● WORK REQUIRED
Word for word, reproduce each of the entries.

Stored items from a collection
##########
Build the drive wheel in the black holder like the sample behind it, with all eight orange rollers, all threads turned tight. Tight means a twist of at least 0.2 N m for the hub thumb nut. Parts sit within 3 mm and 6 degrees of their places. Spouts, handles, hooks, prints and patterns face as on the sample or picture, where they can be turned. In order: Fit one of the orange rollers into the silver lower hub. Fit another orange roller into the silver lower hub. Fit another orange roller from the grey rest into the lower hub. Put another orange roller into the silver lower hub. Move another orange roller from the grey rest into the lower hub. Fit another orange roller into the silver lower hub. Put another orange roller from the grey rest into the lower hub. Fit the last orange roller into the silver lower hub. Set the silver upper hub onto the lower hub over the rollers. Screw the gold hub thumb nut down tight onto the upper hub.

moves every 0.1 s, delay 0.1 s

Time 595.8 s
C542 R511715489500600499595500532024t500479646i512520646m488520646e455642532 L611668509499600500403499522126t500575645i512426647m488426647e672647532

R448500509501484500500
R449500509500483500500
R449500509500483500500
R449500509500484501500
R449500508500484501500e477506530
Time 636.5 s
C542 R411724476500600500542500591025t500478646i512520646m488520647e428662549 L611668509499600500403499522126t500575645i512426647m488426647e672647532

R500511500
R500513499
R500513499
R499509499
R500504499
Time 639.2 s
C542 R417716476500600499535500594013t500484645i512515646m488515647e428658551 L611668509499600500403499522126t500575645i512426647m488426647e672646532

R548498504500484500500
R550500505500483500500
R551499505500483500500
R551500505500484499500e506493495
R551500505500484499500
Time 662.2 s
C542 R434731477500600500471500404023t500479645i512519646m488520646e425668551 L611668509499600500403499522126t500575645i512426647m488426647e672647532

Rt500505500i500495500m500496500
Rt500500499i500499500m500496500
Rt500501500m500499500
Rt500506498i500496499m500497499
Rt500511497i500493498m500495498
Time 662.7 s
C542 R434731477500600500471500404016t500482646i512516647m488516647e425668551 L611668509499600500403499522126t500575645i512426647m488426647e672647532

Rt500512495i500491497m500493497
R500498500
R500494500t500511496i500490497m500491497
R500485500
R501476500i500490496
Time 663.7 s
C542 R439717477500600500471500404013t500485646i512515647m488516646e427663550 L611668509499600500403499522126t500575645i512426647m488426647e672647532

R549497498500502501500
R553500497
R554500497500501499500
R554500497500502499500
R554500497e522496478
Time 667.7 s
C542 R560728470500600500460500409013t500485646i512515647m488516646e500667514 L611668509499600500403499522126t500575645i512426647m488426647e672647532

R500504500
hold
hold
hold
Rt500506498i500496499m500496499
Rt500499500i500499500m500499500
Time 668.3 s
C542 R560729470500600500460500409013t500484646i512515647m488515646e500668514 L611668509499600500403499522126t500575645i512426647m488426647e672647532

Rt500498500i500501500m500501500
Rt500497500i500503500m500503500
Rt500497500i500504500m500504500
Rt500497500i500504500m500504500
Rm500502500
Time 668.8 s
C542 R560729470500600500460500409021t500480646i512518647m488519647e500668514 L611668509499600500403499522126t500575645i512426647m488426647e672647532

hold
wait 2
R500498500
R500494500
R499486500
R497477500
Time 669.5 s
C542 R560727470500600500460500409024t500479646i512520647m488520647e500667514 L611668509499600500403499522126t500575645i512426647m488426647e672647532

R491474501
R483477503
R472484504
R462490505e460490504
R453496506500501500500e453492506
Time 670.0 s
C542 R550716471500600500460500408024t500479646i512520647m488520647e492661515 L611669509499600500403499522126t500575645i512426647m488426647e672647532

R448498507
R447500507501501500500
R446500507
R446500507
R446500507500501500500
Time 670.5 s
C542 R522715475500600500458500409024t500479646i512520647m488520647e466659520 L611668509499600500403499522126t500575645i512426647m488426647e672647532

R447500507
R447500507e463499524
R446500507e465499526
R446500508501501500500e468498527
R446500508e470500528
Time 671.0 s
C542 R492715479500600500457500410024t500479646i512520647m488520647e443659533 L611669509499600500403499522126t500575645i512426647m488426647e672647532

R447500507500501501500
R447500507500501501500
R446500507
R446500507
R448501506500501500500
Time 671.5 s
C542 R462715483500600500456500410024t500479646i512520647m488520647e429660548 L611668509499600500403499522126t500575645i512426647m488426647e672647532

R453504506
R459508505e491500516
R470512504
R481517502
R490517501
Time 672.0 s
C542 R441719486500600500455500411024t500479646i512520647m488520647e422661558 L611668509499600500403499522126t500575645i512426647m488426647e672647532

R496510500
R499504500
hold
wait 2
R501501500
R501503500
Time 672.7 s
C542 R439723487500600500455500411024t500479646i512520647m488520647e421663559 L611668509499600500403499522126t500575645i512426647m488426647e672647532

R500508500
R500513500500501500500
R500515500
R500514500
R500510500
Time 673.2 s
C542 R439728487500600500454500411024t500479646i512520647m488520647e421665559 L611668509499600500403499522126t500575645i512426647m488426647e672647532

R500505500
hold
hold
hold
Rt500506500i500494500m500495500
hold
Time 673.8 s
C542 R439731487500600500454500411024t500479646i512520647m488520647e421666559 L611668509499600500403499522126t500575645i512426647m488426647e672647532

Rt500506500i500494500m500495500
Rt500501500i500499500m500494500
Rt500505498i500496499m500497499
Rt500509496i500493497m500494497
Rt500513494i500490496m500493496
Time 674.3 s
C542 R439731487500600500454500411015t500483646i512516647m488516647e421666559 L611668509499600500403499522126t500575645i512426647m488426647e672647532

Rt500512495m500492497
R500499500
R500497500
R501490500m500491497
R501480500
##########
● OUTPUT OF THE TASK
Build the drive wheel in the black holder like the sample behind it, with all eight orange rollers, all threads turned tight. Tight means a twist of at least 0.2 N m for the hub thumb nut. Parts sit within 3 mm and 6 degrees of their places. Spouts, handles, hooks, prints and patterns face as on the sample or picture, where they can be turned. In order: Fit one of the orange rollers into the silver lower hub. Fit another orange roller into the silver lower hub. Fit another orange roller from the grey rest into the lower hub. Put another orange roller into the silver lower hub. Move another orange roller from the grey rest into the lower hub. Fit another orange roller into the silver lower hub. Put another orange roller from the grey rest into the lower hub. Fit the last orange roller into the silver lower hub. Set the silver upper hub onto the lower hub over the rollers. Screw the gold hub thumb nut down tight onto the upper hub.

moves every 0.1 s, delay 0.1 s

Time 595.8 s
C542 R511715489500600499595500532024t500479646i512520646m488520646e455642532 L611668509499600500403499522126t500575645i512426647m488426647e672647532

R448500509501484500500
R449500509500483500500
R449500509500483500500
R449500509500484501500
R449500508500484501500e477506530
Time 636.5 s
C542 R411724476500600500542500591025t500478646i512520646m488520647e428662549 L611668509499600500403499522126t500575645i512426647m488426647e672647532

R500511500
R500513499
R500513499
R499509499
R500504499
Time 639.2 s
C542 R417716476500600499535500594013t500484645i512515646m488515647e428658551 L611668509499600500403499522126t500575645i512426647m488426647e672646532

R548498504500484500500
R550500505500483500500
R551499505500483500500
R551500505500484499500e506493495
R551500505500484499500
Time 662.2 s
C542 R434731477500600500471500404023t500479645i512519646m488520646e425668551 L611668509499600500403499522126t500575645i512426647m488426647e672647532

Rt500505500i500495500m500496500
Rt500500499i500499500m500496500
Rt500501500m500499500
Rt500506498i500496499m500497499
Rt500511497i500493498m500495498
Time 662.7 s
C542 R434731477500600500471500404016t500482646i512516647m488516647e425668551 L611668509499600500403499522126t500575645i512426647m488426647e672647532

Rt500512495i500491497m500493497
R500498500
R500494500t500511496i500490497m500491497
R500485500
R501476500i500490496
Time 663.7 s
C542 R439717477500600500471500404013t500485646i512515647m488516646e427663550 L611668509499600500403499522126t500575645i512426647m488426647e672647532

R549497498500502501500
R553500497
R554500497500501499500
R554500497500502499500
R554500497e522496478
Time 667.7 s
C542 R560728470500600500460500409013t500485646i512515647m488516646e500667514 L611668509499600500403499522126t500575645i512426647m488426647e672647532

R500504500
hold
hold
hold
Rt500506498i500496499m500496499
Rt500499500i500499500m500499500
Time 668.3 s
C542 R560729470500600500460500409013t500484646i512515647m488515646e500668514 L611668509499600500403499522126t500575645i512426647m488426647e672647532

Rt500498500i500501500m500501500
Rt500497500i500503500m500503500
Rt500497500i500504500m500504500
Rt500497500i500504500m500504500
Rm500502500
Time 668.8 s
C542 R560729470500600500460500409021t500480646i512518647m488519647e500668514 L611668509499600500403499522126t500575645i512426647m488426647e672647532

hold
wait 2
R500498500
R500494500
R499486500
R497477500
Time 669.5 s
C542 R560727470500600500460500409024t500479646i512520647m488520647e500667514 L611668509499600500403499522126t500575645i512426647m488426647e672647532

R491474501
R483477503
R472484504
R462490505e460490504
R453496506500501500500e453492506
Time 670.0 s
C542 R550716471500600500460500408024t500479646i512520647m488520647e492661515 L611669509499600500403499522126t500575645i512426647m488426647e672647532

R448498507
R447500507501501500500
R446500507
R446500507
R446500507500501500500
Time 670.5 s
C542 R522715475500600500458500409024t500479646i512520647m488520647e466659520 L611668509499600500403499522126t500575645i512426647m488426647e672647532

R447500507
R447500507e463499524
R446500507e465499526
R446500508501501500500e468498527
R446500508e470500528
Time 671.0 s
C542 R492715479500600500457500410024t500479646i512520647m488520647e443659533 L611669509499600500403499522126t500575645i512426647m488426647e672647532

R447500507500501501500
R447500507500501501500
R446500507
R446500507
R448501506500501500500
Time 671.5 s
C542 R462715483500600500456500410024t500479646i512520647m488520647e429660548 L611668509499600500403499522126t500575645i512426647m488426647e672647532

R453504506
R459508505e491500516
R470512504
R481517502
R490517501
Time 672.0 s
C542 R441719486500600500455500411024t500479646i512520647m488520647e422661558 L611668509499600500403499522126t500575645i512426647m488426647e672647532

R496510500
R499504500
hold
wait 2
R501501500
R501503500
Time 672.7 s
C542 R439723487500600500455500411024t500479646i512520647m488520647e421663559 L611668509499600500403499522126t500575645i512426647m488426647e672647532

R500508500
R500513500500501500500
R500515500
R500514500
R500510500
Time 673.2 s
C542 R439728487500600500454500411024t500479646i512520647m488520647e421665559 L611668509499600500403499522126t500575645i512426647m488426647e672647532

R500505500
hold
hold
hold
Rt500506500i500494500m500495500
hold
Time 673.8 s
C542 R439731487500600500454500411024t500479646i512520647m488520647e421666559 L611668509499600500403499522126t500575645i512426647m488426647e672647532

Rt500506500i500494500m500495500
Rt500501500i500499500m500494500
Rt500505498i500496499m500497499
Rt500509496i500493497m500494497
Rt500513494i500490496m500493496
Time 674.3 s
C542 R439731487500600500454500411015t500483646i512516647m488516647e421666559 L611668509499600500403499522126t500575645i512426647m488426647e672647532

Rt500512495m500492497
R500499500
R500497500
R501490500m500491497
R501480500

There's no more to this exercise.